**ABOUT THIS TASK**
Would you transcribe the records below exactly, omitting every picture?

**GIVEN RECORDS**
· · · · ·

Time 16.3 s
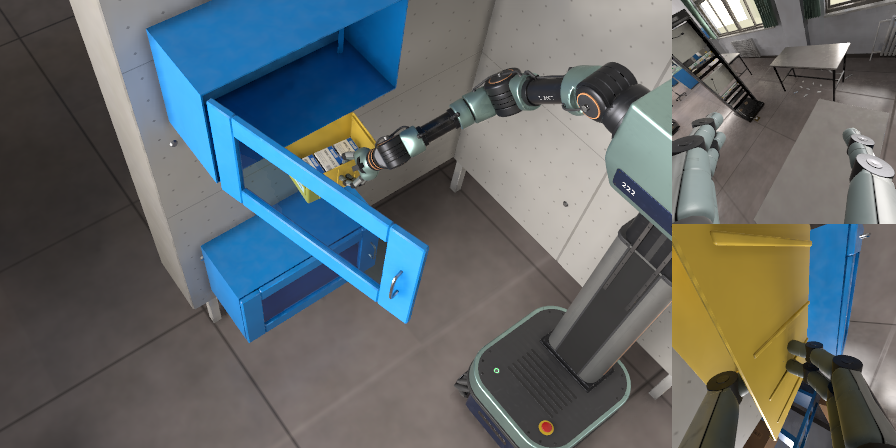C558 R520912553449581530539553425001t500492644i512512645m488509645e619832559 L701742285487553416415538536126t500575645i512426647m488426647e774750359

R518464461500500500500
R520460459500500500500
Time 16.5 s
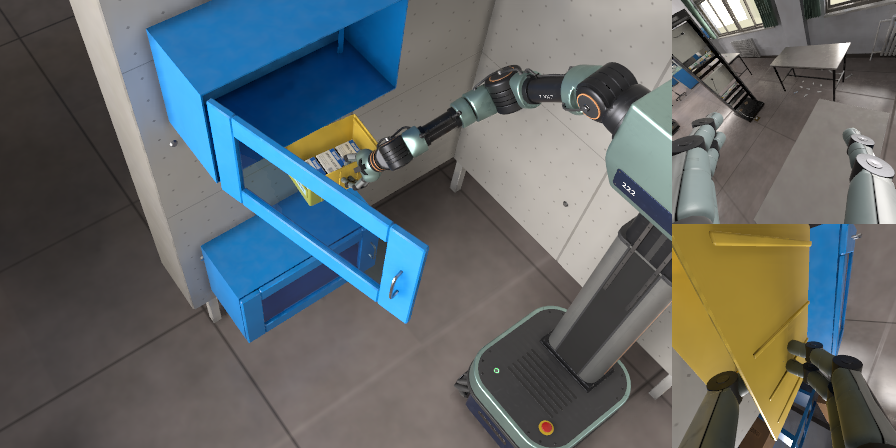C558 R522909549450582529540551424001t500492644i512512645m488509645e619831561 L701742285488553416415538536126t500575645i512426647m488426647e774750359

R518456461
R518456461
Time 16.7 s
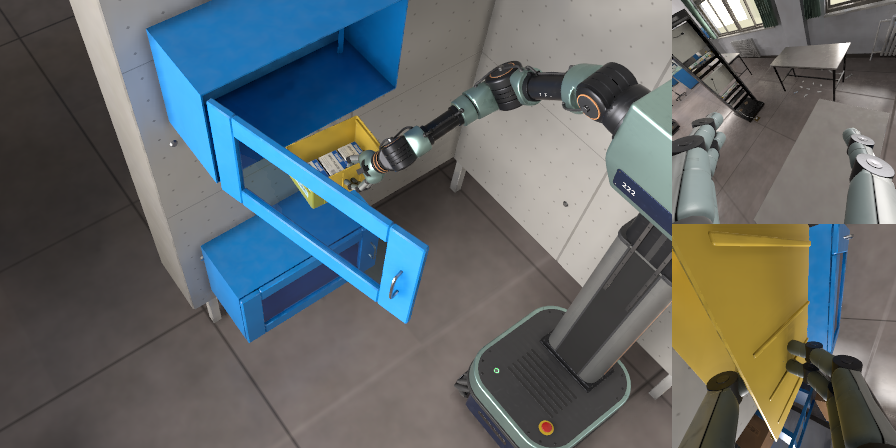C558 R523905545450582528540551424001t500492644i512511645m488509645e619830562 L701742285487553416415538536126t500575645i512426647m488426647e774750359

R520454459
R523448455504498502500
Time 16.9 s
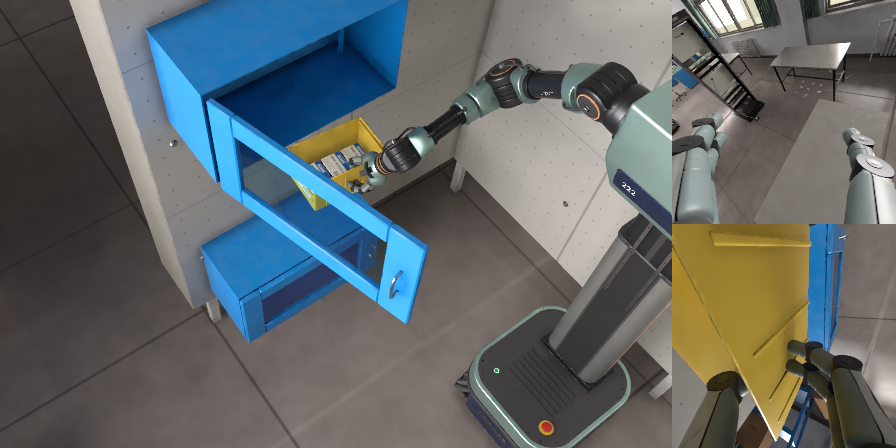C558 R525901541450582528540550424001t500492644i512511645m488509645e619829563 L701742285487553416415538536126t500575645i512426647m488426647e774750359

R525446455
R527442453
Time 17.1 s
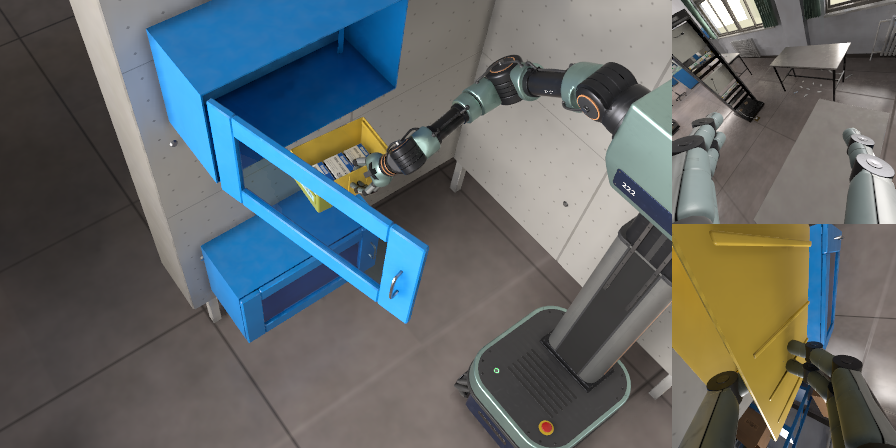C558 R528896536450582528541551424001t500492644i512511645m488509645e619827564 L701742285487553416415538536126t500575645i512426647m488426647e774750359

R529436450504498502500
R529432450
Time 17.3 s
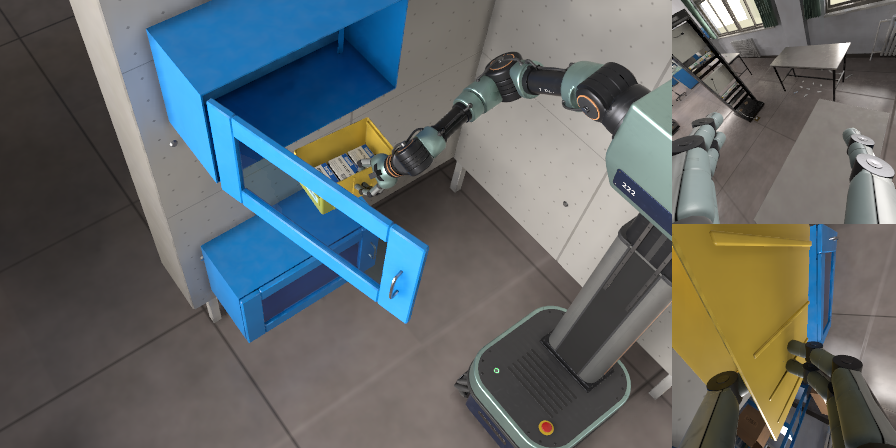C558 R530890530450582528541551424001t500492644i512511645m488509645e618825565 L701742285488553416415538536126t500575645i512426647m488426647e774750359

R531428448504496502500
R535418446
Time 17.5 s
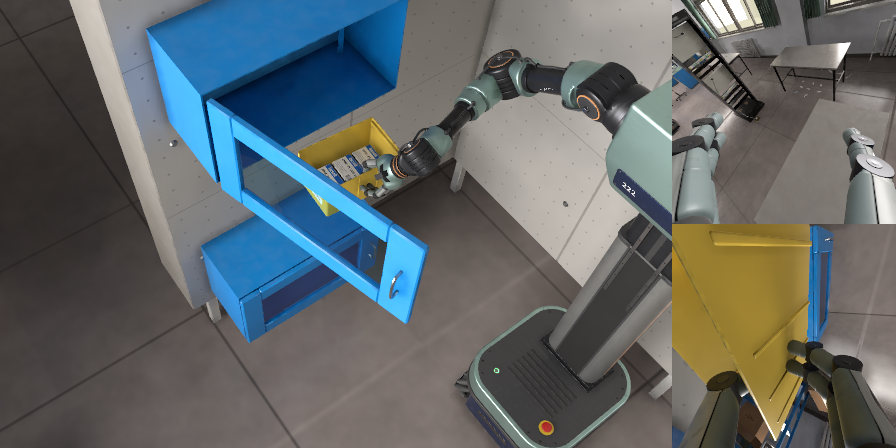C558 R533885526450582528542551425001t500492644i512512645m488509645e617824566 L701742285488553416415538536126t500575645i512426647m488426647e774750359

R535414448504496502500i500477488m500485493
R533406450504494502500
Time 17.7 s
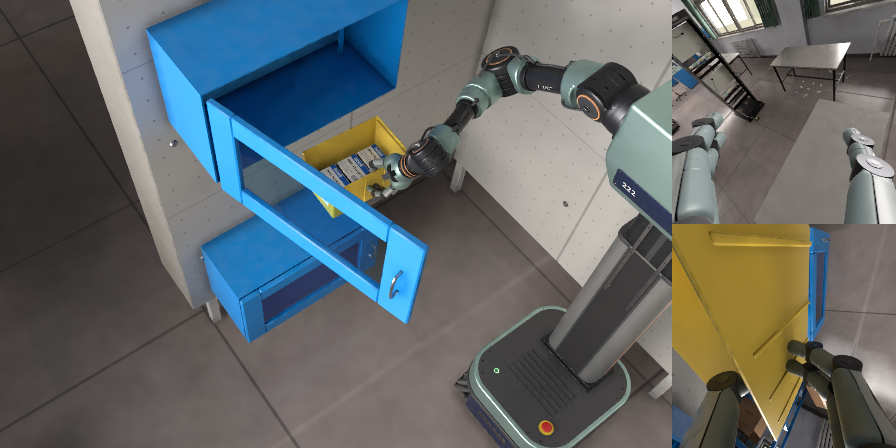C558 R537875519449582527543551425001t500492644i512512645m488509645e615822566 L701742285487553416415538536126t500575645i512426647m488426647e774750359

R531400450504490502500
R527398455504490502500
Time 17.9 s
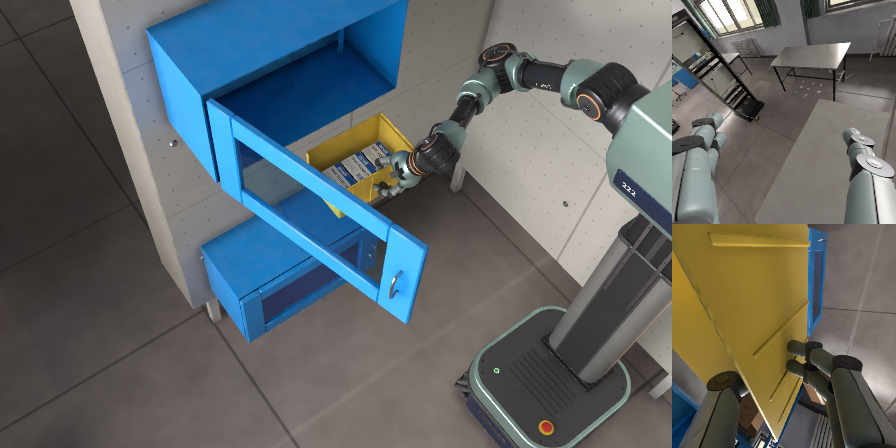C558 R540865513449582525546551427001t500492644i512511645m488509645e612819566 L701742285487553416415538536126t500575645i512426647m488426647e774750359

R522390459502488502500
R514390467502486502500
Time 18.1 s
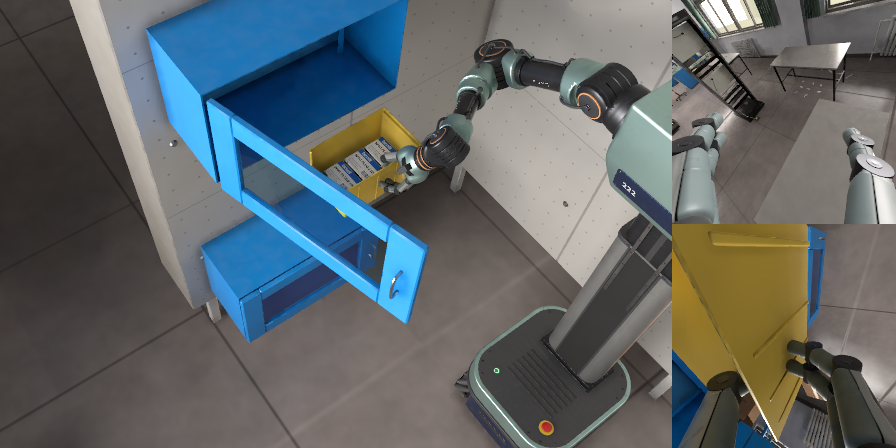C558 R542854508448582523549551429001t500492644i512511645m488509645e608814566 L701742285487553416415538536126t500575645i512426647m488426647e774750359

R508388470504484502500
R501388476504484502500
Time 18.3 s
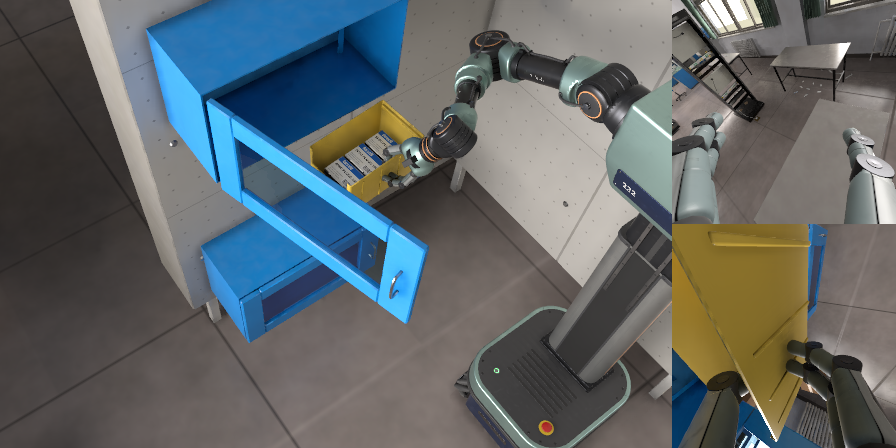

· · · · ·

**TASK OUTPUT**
Time 16.3 s
C558 R520912553449581530539553425001t500492644i512512645m488509645e619832559 L701742285487553416415538536126t500575645i512426647m488426647e774750359

R518464461500500500500
R520460459500500500500
Time 16.5 s
C558 R522909549450582529540551424001t500492644i512512645m488509645e619831561 L701742285488553416415538536126t500575645i512426647m488426647e774750359

R518456461
R518456461
Time 16.7 s
C558 R523905545450582528540551424001t500492644i512511645m488509645e619830562 L701742285487553416415538536126t500575645i512426647m488426647e774750359

R520454459
R523448455504498502500
Time 16.9 s
C558 R525901541450582528540550424001t500492644i512511645m488509645e619829563 L701742285487553416415538536126t500575645i512426647m488426647e774750359

R525446455
R527442453
Time 17.1 s
C558 R528896536450582528541551424001t500492644i512511645m488509645e619827564 L701742285487553416415538536126t500575645i512426647m488426647e774750359

R529436450504498502500
R529432450
Time 17.3 s
C558 R530890530450582528541551424001t500492644i512511645m488509645e618825565 L701742285488553416415538536126t500575645i512426647m488426647e774750359

R531428448504496502500
R535418446
Time 17.5 s
C558 R533885526450582528542551425001t500492644i512512645m488509645e617824566 L701742285488553416415538536126t500575645i512426647m488426647e774750359

R535414448504496502500i500477488m500485493
R533406450504494502500
Time 17.7 s
C558 R537875519449582527543551425001t500492644i512512645m488509645e615822566 L701742285487553416415538536126t500575645i512426647m488426647e774750359

R531400450504490502500
R527398455504490502500
Time 17.9 s
C558 R540865513449582525546551427001t500492644i512511645m488509645e612819566 L701742285487553416415538536126t500575645i512426647m488426647e774750359

R522390459502488502500
R514390467502486502500
Time 18.1 s
C558 R542854508448582523549551429001t500492644i512511645m488509645e608814566 L701742285487553416415538536126t500575645i512426647m488426647e774750359

R508388470504484502500
R501388476504484502500
Time 18.3 s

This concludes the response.